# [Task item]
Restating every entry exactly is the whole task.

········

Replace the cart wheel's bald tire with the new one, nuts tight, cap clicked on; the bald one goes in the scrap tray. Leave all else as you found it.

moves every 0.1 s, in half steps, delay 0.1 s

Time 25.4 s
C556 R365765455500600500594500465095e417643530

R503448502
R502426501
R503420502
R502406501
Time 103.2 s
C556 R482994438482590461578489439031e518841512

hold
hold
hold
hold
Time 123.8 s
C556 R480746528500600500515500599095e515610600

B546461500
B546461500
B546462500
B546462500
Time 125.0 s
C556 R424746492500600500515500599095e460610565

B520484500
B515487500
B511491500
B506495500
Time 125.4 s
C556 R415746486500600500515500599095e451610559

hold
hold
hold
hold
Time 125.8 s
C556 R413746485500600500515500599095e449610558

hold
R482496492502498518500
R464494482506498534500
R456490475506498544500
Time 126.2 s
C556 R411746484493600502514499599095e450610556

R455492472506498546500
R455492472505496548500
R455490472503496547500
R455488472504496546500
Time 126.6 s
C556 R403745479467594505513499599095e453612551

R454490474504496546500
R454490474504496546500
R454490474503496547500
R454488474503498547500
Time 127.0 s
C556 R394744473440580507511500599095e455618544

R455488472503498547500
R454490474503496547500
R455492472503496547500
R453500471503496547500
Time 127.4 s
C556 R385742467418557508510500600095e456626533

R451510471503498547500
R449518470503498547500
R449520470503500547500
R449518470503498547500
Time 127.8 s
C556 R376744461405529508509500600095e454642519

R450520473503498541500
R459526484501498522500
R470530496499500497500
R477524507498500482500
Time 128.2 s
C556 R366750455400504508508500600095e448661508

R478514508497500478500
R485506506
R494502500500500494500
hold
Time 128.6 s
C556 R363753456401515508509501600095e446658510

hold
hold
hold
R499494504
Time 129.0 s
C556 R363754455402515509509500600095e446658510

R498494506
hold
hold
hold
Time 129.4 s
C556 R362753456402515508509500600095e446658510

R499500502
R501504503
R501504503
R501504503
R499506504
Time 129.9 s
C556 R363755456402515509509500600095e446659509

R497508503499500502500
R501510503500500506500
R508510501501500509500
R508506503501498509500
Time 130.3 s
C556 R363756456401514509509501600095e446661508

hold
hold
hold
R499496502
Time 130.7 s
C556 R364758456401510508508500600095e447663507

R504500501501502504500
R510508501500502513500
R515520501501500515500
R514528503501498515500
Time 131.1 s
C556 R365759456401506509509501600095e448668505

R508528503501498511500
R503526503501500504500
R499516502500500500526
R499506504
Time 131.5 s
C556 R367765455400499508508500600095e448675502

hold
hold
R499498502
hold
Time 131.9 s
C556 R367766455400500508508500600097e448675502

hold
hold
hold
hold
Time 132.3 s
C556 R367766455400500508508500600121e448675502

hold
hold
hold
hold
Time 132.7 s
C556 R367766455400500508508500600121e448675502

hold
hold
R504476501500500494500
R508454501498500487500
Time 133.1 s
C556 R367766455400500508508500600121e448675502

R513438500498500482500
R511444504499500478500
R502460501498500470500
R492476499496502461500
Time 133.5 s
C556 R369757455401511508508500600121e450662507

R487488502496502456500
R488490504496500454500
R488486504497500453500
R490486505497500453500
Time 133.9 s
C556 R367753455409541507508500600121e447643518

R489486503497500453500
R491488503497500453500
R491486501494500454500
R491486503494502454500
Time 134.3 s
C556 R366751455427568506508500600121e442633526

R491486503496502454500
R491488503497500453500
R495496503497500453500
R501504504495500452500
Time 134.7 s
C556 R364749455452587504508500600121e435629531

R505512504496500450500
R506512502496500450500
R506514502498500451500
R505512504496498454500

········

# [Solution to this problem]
Replace the cart wheel's bald tire with the new one, nuts tight, cap clicked on; the bald one goes in the scrap tray. Leave all else as you found it.

moves every 0.1 s, in half steps, delay 0.1 s

Time 25.4 s
C556 R365765455500600500594500465095e417643530

R503448502
R502426501
R503420502
R502406501
Time 103.2 s
C556 R482994438482590461578489439031e518841512

hold
hold
hold
hold
Time 123.8 s
C556 R480746528500600500515500599095e515610600

B546461500
B546461500
B546462500
B546462500
Time 125.0 s
C556 R424746492500600500515500599095e460610565

B520484500
B515487500
B511491500
B506495500
Time 125.4 s
C556 R415746486500600500515500599095e451610559

hold
hold
hold
hold
Time 125.8 s
C556 R413746485500600500515500599095e449610558

hold
R482496492502498518500
R464494482506498534500
R456490475506498544500
Time 126.2 s
C556 R411746484493600502514499599095e450610556

R455492472506498546500
R455492472505496548500
R455490472503496547500
R455488472504496546500
Time 126.6 s
C556 R403745479467594505513499599095e453612551

R454490474504496546500
R454490474504496546500
R454490474503496547500
R454488474503498547500
Time 127.0 s
C556 R394744473440580507511500599095e455618544

R455488472503498547500
R454490474503496547500
R455492472503496547500
R453500471503496547500
Time 127.4 s
C556 R385742467418557508510500600095e456626533

R451510471503498547500
R449518470503498547500
R449520470503500547500
R449518470503498547500
Time 127.8 s
C556 R376744461405529508509500600095e454642519

R450520473503498541500
R459526484501498522500
R470530496499500497500
R477524507498500482500
Time 128.2 s
C556 R366750455400504508508500600095e448661508

R478514508497500478500
R485506506
R494502500500500494500
hold
Time 128.6 s
C556 R363753456401515508509501600095e446658510

hold
hold
hold
R499494504
Time 129.0 s
C556 R363754455402515509509500600095e446658510

R498494506
hold
hold
hold
Time 129.4 s
C556 R362753456402515508509500600095e446658510

R499500502
R501504503
R501504503
R501504503
R499506504
Time 129.9 s
C556 R363755456402515509509500600095e446659509

R497508503499500502500
R501510503500500506500
R508510501501500509500
R508506503501498509500
Time 130.3 s
C556 R363756456401514509509501600095e446661508

hold
hold
hold
R499496502
Time 130.7 s
C556 R364758456401510508508500600095e447663507

R504500501501502504500
R510508501500502513500
R515520501501500515500
R514528503501498515500
Time 131.1 s
C556 R365759456401506509509501600095e448668505

R508528503501498511500
R503526503501500504500
R499516502500500500526
R499506504
Time 131.5 s
C556 R367765455400499508508500600095e448675502

hold
hold
R499498502
hold
Time 131.9 s
C556 R367766455400500508508500600097e448675502

hold
hold
hold
hold
Time 132.3 s
C556 R367766455400500508508500600121e448675502

hold
hold
hold
hold
Time 132.7 s
C556 R367766455400500508508500600121e448675502

hold
hold
R504476501500500494500
R508454501498500487500
Time 133.1 s
C556 R367766455400500508508500600121e448675502

R513438500498500482500
R511444504499500478500
R502460501498500470500
R492476499496502461500
Time 133.5 s
C556 R369757455401511508508500600121e450662507

R487488502496502456500
R488490504496500454500
R488486504497500453500
R490486505497500453500
Time 133.9 s
C556 R367753455409541507508500600121e447643518

R489486503497500453500
R491488503497500453500
R491486501494500454500
R491486503494502454500
Time 134.3 s
C556 R366751455427568506508500600121e442633526

R491486503496502454500
R491488503497500453500
R495496503497500453500
R501504504495500452500
Time 134.7 s
C556 R364749455452587504508500600121e435629531

R505512504496500450500
R506512502496500450500
R506514502498500451500
R505512504496498454500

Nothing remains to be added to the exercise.